Supreme Court orders government to respond to complaint.

Supreme Court orders government to respond to complaint.

Supreme Court of Pakistan in Islamabad. (Usman.pg, Creative Commons)

Justice Syed Mansoor Ali Shah and Justice Ayesha Malik gave the directions in response to a petition challenging the Lahore High Court’s (LHC) decision to send then 13-year-old Christian girl Nayab Gill to live with her Muslim “husband” two years ago.

Attorney Saif Ul Malook filed a petition with the Supreme Court in August 2021 against the LHC’s decision to send Nayab with 30-year-old Saddam Hayat, accused of kidnapping her and forcibly converting her to Islam, in the LHC’s rejection of her parents’ plea for custody.

“The petition was pending in the court for two years, during which the girl reunited with her family after escaping rom her abductor’s captivity,” Malook said. “The court noted that though Nayab had returned home, it wanted to find a permanent solution to the issue.”

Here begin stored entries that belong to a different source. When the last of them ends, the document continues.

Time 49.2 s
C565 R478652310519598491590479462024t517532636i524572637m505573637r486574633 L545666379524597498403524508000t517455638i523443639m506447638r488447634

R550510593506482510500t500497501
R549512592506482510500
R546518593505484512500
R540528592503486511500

Malook said the Supreme Court ordered a reply from the government after he highlighted the evidence in Nayab’s case and questioned the discrepancy between the penal laws and Sharia (Islamic law) over the minimum marriageable age for girls.

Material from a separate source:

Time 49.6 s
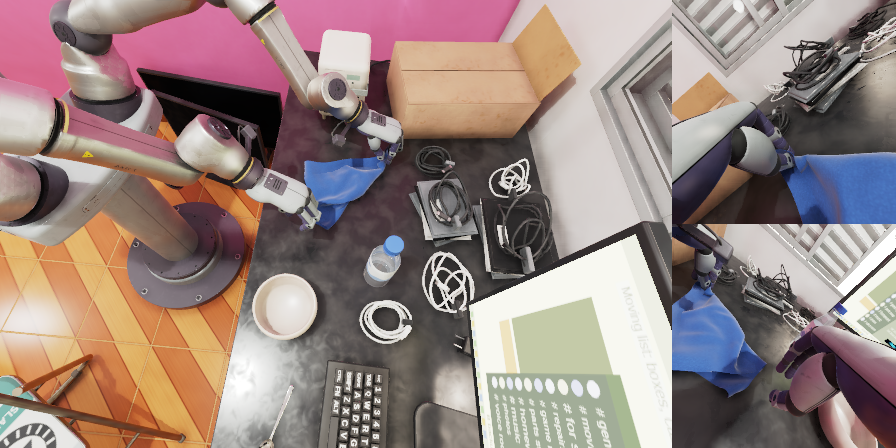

In Nayab’s case, the LHC dismissed her official birth documents showing she was 13, and instead accepted her claim under duress that she was 19 years old and had married Hayat, a married father of four children, after converting to Islam of her own free will in Gujranwala.

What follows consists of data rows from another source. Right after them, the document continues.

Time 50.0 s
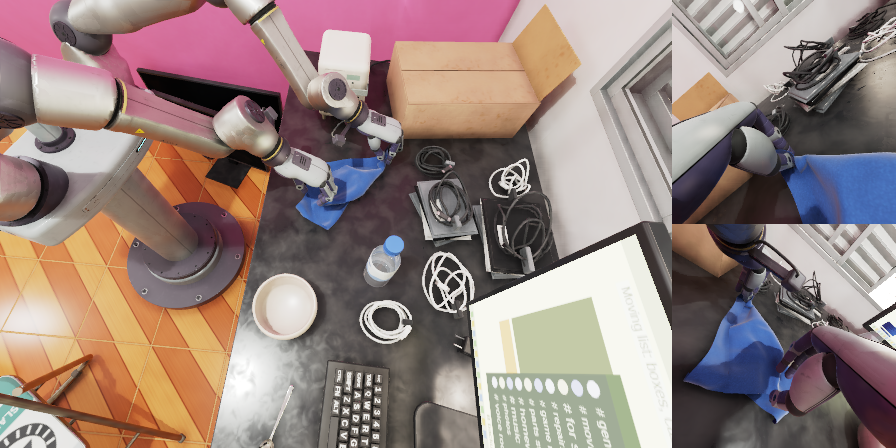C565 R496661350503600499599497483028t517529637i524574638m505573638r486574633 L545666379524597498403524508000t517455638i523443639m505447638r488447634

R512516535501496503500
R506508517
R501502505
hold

While Pakistani law recognizes intercourse with a girl below 16 years of age with or without consent as rape punishable by death, courts have repeatedly held that the marriage of an underage Muslim girl cannot be termed invalid because Islamic law holds that a consenting girl who has reached puberty can marry.

“The perpetrators forcibly convert their victims to Islam to escape punishments,” Malook said. “Therefore, it’s important to set a uniform age for marriage across Pakistan and ensure the implementation of the child marriage laws.”

The lawyer said that Nayab was not Sui Juris, that is, “in one’s own right” as an adult not under power or guardianship of another person, at the time of her alleged Islamic marriage with Hayat, and that therefore the marriage was invalid. Anyone who is no longer a minor is presumed to be Sui Juris.

“This is the first time that the Supreme Court will speak its mind on the legal age of marriage for minority girls,” Malook said. “Previously the Islamabad High Court and Federal Shariat Court have recommended fixing the marriageable age for girls, so we are hoping that the Supreme Court will give a landmark judgment on this matter.”

Rekindled Hope

The appeal’s outcome is significant in view of the serious concerns of the country’s religious minorities, especially Christians and Hindus, over growing incidents of forced conversion and marriages of minor girls with their Muslim abductors.

Church of Pakistan President Bishop Azad Marshall said the Supreme Court decision had “rekindled hope for the protection of our young girls.”

On July 14, 2021, Supreme Court Justice Mushir Alam rejected an appeal by Marshall calling for a constitutional petition to protect Christian girls from forced conversion and forced marriage. Alam said the petition was rejected because it did not address an individual case or grievance.

“I appeal to Christians across the world to pray for this crucial case, especially for the judges so that they make an earnest effort to protect our little girls,” Marshall said.

Nayab’s father, Shahid Gill, and mother, Samreen, were overjoyed when they heard about the Supreme Court’s decision to address the issue.

Gill said that Nayab had fled after Hayat was imprisoned in a case related to the abduction of his first wife.

Hayat is now free on bail and searching furiously for Nayab, he said.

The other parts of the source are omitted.